Mutability is irrelevant.
More specifically, the reason:
a = 10
b = 10
a is b
is True, is that 10 is interned -- meaning Python keeps one 10 in memory, and anything that is set to 10 points to that same 10.
If you do
a = object()
b = object()
a is b
You'll get False, but
a = object()
b = a
a is b
will still be True.
Because interning has already been explained, I'll only address the mutable/immutable stuff:
As assign the immutable to a variable.
When talking about what is actually happening, I wouldn't choose this wording.
We have objects (stuff that lives in memory) and means to access those objects: names (or variables), these are "bound" to an object in reference. (You could say the point to the objects)
The names/variables are independent of each other, they can happen to be bound to the same object, or to different ones. Relocating one such variable doesn't affect any others.
There is no such thing as passing by value or passing by reference. In Python, you always pass/assign "by object". When assigning or passing a variable to a function, Python never creates a copy, it always passes/assigns the very same object you already have.
Now, when you try to modify an immutable object, what happens? As already said, the object is immutable, so what happens instead is the following: Python creates a modified copy.
As for your example:
a = 10
b = a
a =20
print (b) #b still is 10
This is not related to mutability. On the first line, you bind the int object with the value 10 to the name a. On the second line, you bind the object referred to by a to the name b.
On the third line, you bind the int object with the value 20 to the name a, that does not change what the name b is bound to!
It says in this case a refers to a copy of b, not reference to b. If b
is mutable, the a wiil be a reference to b
As already mentioned before, there is no such thing as references in Python. Names in Python are bound to objects. Different names (or variables) can be bound to the very same object, but there is no connection between the different names themselves. When you modify things, you modify objects, that's why all other names that are bound to that object "see the changes", well they're bound to the same object that you've modified, right?

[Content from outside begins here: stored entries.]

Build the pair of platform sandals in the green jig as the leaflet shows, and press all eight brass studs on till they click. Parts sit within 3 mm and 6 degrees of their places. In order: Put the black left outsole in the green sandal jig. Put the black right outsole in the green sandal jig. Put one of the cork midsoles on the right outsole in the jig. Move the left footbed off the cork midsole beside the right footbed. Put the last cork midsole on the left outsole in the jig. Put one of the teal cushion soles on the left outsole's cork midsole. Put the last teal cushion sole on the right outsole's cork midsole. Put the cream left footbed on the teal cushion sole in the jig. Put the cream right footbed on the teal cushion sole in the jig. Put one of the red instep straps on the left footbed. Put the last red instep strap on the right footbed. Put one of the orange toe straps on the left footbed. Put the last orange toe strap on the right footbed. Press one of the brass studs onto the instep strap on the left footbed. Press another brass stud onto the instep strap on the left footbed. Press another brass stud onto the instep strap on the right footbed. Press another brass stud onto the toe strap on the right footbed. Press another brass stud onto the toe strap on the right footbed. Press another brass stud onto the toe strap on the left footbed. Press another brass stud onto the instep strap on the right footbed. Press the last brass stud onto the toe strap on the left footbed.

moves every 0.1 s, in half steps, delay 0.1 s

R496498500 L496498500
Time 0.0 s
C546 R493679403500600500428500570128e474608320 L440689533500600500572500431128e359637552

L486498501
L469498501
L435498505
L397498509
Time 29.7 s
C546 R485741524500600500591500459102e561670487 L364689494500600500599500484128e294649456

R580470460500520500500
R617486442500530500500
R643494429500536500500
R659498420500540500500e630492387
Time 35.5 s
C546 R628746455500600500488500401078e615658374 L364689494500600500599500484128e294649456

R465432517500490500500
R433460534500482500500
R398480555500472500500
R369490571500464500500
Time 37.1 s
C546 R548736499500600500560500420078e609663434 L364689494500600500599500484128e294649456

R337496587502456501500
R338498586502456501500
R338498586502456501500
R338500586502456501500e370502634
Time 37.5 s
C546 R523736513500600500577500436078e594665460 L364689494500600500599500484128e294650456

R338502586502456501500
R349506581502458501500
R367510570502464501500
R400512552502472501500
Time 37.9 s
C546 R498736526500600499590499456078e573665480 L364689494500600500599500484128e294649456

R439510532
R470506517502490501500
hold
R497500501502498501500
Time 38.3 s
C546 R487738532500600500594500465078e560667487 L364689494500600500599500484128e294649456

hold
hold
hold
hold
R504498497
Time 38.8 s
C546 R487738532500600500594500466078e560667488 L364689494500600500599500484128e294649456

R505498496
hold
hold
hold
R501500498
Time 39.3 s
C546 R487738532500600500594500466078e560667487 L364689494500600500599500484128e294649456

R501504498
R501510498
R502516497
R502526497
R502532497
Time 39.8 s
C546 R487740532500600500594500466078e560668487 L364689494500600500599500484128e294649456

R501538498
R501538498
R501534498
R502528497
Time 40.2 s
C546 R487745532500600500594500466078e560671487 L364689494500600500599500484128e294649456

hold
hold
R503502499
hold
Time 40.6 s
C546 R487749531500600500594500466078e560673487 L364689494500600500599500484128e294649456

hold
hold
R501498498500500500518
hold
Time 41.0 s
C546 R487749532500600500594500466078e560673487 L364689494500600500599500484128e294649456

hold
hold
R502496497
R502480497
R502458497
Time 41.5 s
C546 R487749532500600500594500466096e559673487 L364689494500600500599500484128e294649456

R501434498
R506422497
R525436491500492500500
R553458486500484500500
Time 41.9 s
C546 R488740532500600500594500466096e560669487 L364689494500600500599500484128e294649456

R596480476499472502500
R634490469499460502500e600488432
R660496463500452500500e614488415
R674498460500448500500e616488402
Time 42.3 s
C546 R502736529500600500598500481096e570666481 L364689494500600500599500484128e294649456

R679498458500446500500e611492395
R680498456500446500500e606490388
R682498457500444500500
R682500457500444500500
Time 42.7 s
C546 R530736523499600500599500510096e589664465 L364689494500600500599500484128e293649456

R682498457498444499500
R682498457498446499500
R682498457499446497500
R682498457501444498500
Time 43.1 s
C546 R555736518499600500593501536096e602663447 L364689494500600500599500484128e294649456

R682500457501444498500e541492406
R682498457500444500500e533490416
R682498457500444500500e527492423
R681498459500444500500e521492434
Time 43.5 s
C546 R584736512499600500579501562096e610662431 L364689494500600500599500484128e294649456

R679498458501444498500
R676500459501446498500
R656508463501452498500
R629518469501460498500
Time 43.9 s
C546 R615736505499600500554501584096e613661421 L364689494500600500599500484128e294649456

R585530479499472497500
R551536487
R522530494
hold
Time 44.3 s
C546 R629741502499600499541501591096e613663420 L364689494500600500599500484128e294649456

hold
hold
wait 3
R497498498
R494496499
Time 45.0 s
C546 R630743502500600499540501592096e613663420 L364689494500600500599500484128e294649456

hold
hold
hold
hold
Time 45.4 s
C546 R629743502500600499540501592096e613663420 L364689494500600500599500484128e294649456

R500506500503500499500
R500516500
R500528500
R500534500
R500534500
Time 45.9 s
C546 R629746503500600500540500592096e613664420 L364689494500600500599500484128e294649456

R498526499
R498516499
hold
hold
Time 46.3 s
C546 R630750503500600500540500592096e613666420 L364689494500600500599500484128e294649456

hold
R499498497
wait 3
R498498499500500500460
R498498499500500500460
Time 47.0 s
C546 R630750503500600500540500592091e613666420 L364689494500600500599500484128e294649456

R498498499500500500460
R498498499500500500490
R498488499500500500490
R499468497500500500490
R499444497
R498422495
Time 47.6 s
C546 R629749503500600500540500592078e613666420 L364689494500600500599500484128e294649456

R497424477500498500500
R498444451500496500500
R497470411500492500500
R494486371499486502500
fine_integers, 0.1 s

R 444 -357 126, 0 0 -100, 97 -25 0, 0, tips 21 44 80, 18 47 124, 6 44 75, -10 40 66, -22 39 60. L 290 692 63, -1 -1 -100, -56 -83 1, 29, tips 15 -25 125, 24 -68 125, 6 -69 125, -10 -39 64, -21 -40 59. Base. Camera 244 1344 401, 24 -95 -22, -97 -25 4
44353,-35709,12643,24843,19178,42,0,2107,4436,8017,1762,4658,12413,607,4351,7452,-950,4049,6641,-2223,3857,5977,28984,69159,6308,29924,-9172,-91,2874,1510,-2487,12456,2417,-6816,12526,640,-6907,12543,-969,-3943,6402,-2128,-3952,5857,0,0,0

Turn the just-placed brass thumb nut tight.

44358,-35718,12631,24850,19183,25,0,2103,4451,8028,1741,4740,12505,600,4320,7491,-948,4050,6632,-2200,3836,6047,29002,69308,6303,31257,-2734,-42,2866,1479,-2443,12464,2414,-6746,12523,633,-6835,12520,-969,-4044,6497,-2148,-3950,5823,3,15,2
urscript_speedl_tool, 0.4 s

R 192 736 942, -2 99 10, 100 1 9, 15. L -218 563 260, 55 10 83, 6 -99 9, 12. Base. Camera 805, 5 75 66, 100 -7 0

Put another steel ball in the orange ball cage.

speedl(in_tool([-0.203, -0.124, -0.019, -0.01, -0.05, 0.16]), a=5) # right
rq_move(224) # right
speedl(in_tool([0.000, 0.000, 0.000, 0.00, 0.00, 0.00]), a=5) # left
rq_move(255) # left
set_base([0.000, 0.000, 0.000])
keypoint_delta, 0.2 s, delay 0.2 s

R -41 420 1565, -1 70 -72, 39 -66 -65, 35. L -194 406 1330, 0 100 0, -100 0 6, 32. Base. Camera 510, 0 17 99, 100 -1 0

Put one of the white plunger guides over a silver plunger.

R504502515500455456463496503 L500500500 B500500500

If you bind a name to a different object, that's just what happens. There's no magic done to the other names, they stay just the way they are.
As for the example with lists:
In [1]: smalllist = [0, 1, 2]
In [2]: biglist = [smalllist]
In [3]: biglist
Out[3]: [[0, 1, 2]]
Instead of In[1] and In[2], I might have written:
In [1]: biglist = [[0, 1, 2]]
In [2]: smalllist = biglist[0]
This is equivalent.
The important thing to see here, is that biglist is a list with one item. This one item is, of course, an object. The fact that it is a list does not conjure up some magic, it's just a simple object that happens to be a list, that we have attached to the name smalllist.
So, accessing biglist[i] is exactly the same as accessing smalllist, because they are the same object. We never made a copy, we passed the object.
In [14]: smalllist is biglist[0]
Out[14]: True
Because lists are mutable, we can change smallist, and see the change reflected in biglist. Why? Because we actually modified the object referred to by smallist. We still have the same object (apart from the fact that it's changed). But biglist will "see" that change because as its first item, it references that very same object.
In [4]: smalllist[0] = 3
In [5]: biglist
Out[5]: [[3, 1, 2]]
The same is true when we "double" the list:
In [11]: biglist *= 2
In [12]: biglist
Out[12]: [[0, 1, 2], [0, 1, 2]]
What happens is this: We have a list: [object1, object2, object3] (this is a general example)
What we get is: [object1, object2, object3, object1, object2, object3]: It will just insert (i.e. modify "biglist") all of the items at the end of the list. Again, we insert objects, we do not magically create copies.
So when we now change an item inside the first item of biglist:
In [20]: biglist[0][0]=3
In [21]: biglist
Out[21]: [[3, 1, 2], [3, 1, 2]]
We could also just have changed smalllist, because for all intents and purposes, biglist could be represented as: [smalllist, smalllist] -- it contains the very same object twice.